ILLEGITTIMA DIFESA

Dal mese di febbraio alla fine di aprile1936 una impressionante serie di furti – solo quelli commessi da ignoti assommano a 74 – investe la cittadina di Palmi. Anche la bella palazzina sita nei pressi del giardino pubblico che i ricchi signori di Gioia Tauro Rodolfo e Carlo Castellani hanno a Palmi, dove vanno di tanto in tanto e specialmente d’estate, è stata “visitata” più volte nello stesso periodo dai ladri, che hanno involato utensili da cucina, vino, olio, sapone, un materasso di lana, un guanciale di lana e perfino il sifone di un lavandino col relativo tubo di piombo, il tutto per il valore di ottocento lire.
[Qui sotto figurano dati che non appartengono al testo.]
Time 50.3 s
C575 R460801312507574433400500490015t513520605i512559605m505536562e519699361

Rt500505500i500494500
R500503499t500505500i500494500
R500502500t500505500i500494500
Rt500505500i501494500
L’assiduità dei furti e la roba portata via cominciano a far sospettare che tra i ladri, o forse l’unico ladro, possa esserci un vicino di casa. Perché questo sospetto? Per la conformazione del fabbricato, che è composto da molti vani distribuiti in scantinato, pianterreno e primo piano, coperta parte a tetto e parte a terrazza. Proprio la terrazza è il punto debole in quanto vi è una botola (che si chiude mercé uno sportello con semplice maniglia) nella quale si dirama un grosso tubo di scarico del cesso che, quasi dal piano della terrazza scende al sottostante pianterreno, onde chi penetra nella botola può, aggrappandosi al tubo, accedere ad un vano del pianterreno e da questo spaziarsi per tutta la casa. Va bene, ma come salire sulla terrazza? Semplice, scalando il discendente della grondaia.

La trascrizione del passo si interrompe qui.